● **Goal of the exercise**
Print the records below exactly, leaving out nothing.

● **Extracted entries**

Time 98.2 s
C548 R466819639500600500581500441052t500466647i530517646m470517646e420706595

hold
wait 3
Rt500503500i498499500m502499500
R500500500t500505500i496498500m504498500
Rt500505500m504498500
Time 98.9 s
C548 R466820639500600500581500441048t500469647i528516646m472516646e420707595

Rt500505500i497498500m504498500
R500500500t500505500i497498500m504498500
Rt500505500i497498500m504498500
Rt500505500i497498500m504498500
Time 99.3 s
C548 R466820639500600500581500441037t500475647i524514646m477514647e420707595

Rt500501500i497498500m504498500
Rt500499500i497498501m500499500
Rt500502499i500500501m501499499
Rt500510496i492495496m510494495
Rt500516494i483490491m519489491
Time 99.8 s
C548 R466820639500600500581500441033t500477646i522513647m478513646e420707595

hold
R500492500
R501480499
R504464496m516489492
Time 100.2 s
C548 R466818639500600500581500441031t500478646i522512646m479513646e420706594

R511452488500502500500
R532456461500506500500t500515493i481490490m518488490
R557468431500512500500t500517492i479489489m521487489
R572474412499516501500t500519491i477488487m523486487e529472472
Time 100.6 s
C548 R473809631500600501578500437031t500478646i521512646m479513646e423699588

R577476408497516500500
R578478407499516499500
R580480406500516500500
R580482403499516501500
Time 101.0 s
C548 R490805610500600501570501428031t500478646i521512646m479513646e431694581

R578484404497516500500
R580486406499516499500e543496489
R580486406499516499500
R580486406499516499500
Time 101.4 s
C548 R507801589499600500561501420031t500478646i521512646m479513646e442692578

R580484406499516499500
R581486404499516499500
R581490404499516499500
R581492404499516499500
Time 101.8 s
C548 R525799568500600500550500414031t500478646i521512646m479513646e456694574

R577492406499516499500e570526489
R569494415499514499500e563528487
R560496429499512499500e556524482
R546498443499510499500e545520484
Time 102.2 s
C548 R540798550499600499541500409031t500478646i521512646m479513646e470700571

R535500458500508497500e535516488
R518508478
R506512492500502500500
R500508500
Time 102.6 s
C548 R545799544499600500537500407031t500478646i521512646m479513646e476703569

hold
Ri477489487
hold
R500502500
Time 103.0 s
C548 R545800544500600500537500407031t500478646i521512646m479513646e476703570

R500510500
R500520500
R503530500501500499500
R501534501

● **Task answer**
Time 98.2 s
C548 R466819639500600500581500441052t500466647i530517646m470517646e420706595

hold
wait 3
Rt500503500i498499500m502499500
R500500500t500505500i496498500m504498500
Rt500505500m504498500
Time 98.9 s
C548 R466820639500600500581500441048t500469647i528516646m472516646e420707595

Rt500505500i497498500m504498500
R500500500t500505500i497498500m504498500
Rt500505500i497498500m504498500
Rt500505500i497498500m504498500
Time 99.3 s
C548 R466820639500600500581500441037t500475647i524514646m477514647e420707595

Rt500501500i497498500m504498500
Rt500499500i497498501m500499500
Rt500502499i500500501m501499499
Rt500510496i492495496m510494495
Rt500516494i483490491m519489491
Time 99.8 s
C548 R466820639500600500581500441033t500477646i522513647m478513646e420707595

hold
R500492500
R501480499
R504464496m516489492
Time 100.2 s
C548 R466818639500600500581500441031t500478646i522512646m479513646e420706594

R511452488500502500500
R532456461500506500500t500515493i481490490m518488490
R557468431500512500500t500517492i479489489m521487489
R572474412499516501500t500519491i477488487m523486487e529472472
Time 100.6 s
C548 R473809631500600501578500437031t500478646i521512646m479513646e423699588

R577476408497516500500
R578478407499516499500
R580480406500516500500
R580482403499516501500
Time 101.0 s
C548 R490805610500600501570501428031t500478646i521512646m479513646e431694581

R578484404497516500500
R580486406499516499500e543496489
R580486406499516499500
R580486406499516499500
Time 101.4 s
C548 R507801589499600500561501420031t500478646i521512646m479513646e442692578

R580484406499516499500
R581486404499516499500
R581490404499516499500
R581492404499516499500
Time 101.8 s
C548 R525799568500600500550500414031t500478646i521512646m479513646e456694574

R577492406499516499500e570526489
R569494415499514499500e563528487
R560496429499512499500e556524482
R546498443499510499500e545520484
Time 102.2 s
C548 R540798550499600499541500409031t500478646i521512646m479513646e470700571

R535500458500508497500e535516488
R518508478
R506512492500502500500
R500508500
Time 102.6 s
C548 R545799544499600500537500407031t500478646i521512646m479513646e476703569

hold
Ri477489487
hold
R500502500
Time 103.0 s
C548 R545800544500600500537500407031t500478646i521512646m479513646e476703570

R500510500
R500520500
R503530500501500499500
R501534501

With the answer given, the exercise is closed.